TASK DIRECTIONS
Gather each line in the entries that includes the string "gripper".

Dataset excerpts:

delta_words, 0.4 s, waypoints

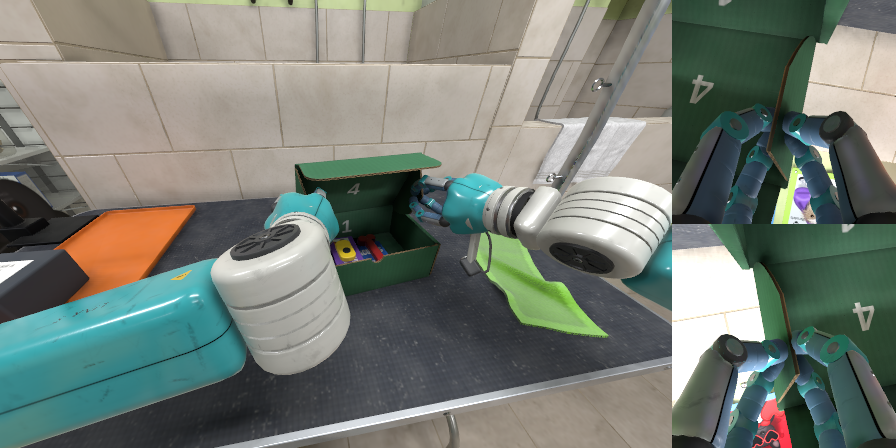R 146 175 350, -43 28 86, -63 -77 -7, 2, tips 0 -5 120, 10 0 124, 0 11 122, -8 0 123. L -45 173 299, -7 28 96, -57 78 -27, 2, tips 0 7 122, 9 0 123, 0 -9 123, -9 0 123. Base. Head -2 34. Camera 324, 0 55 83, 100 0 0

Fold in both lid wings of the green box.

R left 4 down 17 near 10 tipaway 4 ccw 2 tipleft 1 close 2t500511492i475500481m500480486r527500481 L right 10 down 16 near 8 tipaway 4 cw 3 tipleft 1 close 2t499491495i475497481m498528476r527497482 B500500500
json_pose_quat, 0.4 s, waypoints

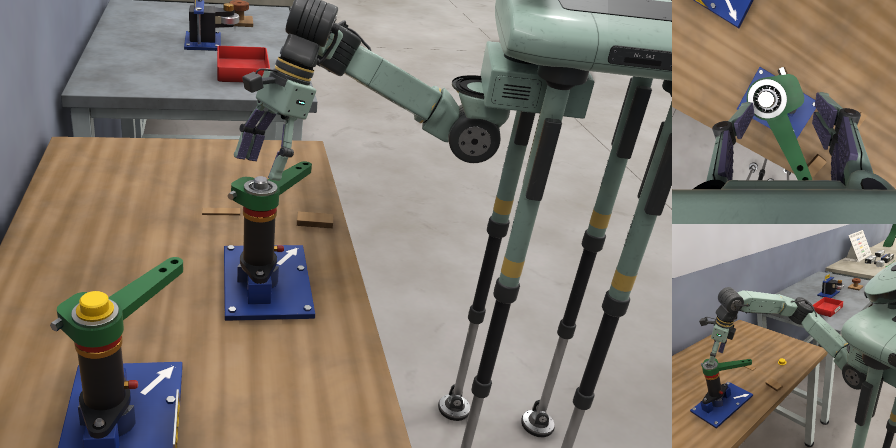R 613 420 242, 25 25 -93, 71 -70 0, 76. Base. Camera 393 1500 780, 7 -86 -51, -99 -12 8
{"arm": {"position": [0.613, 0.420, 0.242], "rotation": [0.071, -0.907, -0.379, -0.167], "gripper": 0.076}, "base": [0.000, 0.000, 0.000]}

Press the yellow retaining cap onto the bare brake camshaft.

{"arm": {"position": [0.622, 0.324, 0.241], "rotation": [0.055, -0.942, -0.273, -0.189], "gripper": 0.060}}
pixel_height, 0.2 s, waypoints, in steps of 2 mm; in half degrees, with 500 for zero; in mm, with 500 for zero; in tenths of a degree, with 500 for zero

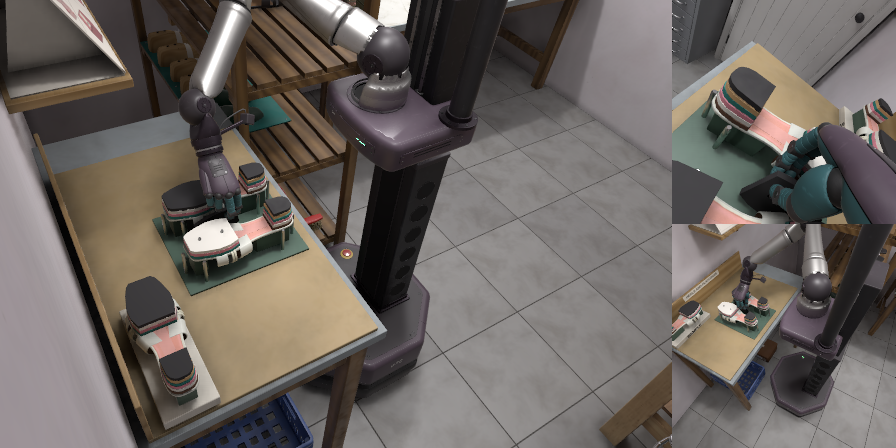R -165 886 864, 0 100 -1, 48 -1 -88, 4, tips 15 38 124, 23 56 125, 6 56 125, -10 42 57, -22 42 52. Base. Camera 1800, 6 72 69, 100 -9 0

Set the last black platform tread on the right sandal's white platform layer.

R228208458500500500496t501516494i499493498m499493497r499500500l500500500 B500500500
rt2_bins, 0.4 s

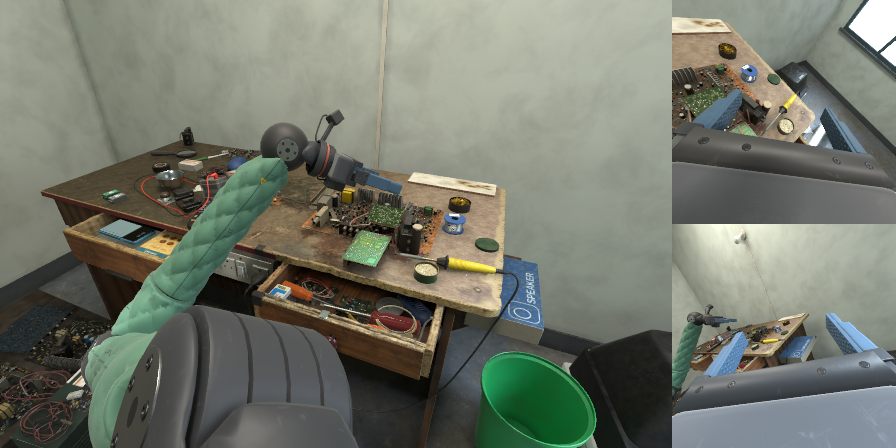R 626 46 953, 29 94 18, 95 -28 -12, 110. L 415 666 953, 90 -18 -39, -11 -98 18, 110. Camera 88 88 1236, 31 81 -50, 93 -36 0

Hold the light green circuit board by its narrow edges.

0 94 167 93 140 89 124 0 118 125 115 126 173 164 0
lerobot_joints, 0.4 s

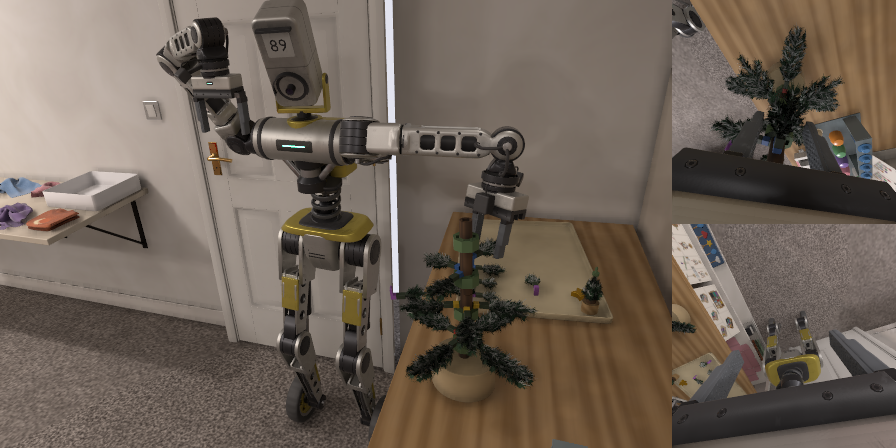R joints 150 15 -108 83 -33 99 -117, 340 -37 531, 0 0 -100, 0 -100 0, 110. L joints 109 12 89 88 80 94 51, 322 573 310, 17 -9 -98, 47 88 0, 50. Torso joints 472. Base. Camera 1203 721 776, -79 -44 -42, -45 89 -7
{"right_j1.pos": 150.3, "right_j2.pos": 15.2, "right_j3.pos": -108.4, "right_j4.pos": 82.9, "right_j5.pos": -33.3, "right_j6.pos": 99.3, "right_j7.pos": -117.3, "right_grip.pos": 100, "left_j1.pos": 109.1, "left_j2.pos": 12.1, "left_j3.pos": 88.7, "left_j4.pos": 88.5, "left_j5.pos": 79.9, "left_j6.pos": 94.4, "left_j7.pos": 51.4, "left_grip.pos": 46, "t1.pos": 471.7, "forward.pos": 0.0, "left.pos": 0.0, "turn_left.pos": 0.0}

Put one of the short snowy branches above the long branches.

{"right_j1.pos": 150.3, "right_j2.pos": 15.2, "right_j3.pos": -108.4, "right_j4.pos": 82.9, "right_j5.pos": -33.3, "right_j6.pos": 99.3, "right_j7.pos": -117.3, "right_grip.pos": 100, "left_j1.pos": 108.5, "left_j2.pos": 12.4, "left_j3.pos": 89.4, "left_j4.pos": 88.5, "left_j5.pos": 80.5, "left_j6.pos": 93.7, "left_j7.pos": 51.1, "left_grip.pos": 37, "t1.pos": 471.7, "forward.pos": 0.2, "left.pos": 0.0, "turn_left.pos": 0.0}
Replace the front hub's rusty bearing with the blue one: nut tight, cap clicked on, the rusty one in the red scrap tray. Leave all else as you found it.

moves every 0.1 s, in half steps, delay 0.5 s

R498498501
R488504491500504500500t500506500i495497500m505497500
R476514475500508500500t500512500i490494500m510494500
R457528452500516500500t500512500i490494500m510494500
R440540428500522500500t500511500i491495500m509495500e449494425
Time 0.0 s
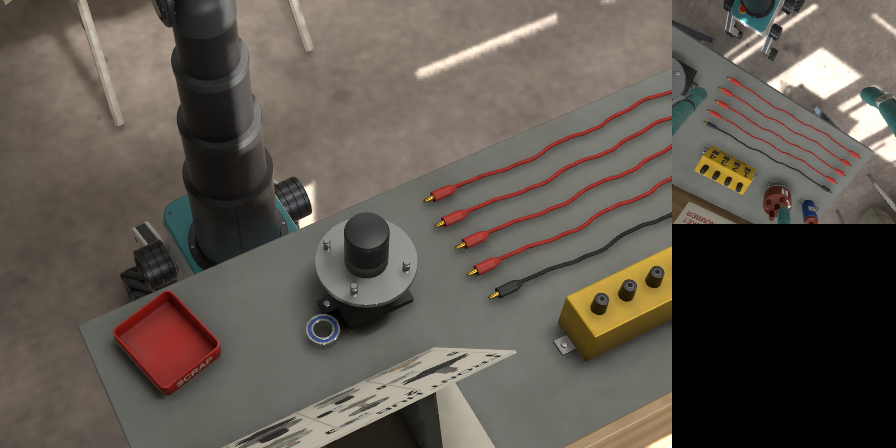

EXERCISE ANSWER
{"arm": {"position": [0.613, 0.420, 0.242], "rotation": [0.071, -0.907, -0.379, -0.167], "gripper": 0.076}, "base": [0.000, 0.000, 0.000]}
{"arm": {"position": [0.622, 0.324, 0.241], "rotation": [0.055, -0.942, -0.273, -0.189], "gripper": 0.060}}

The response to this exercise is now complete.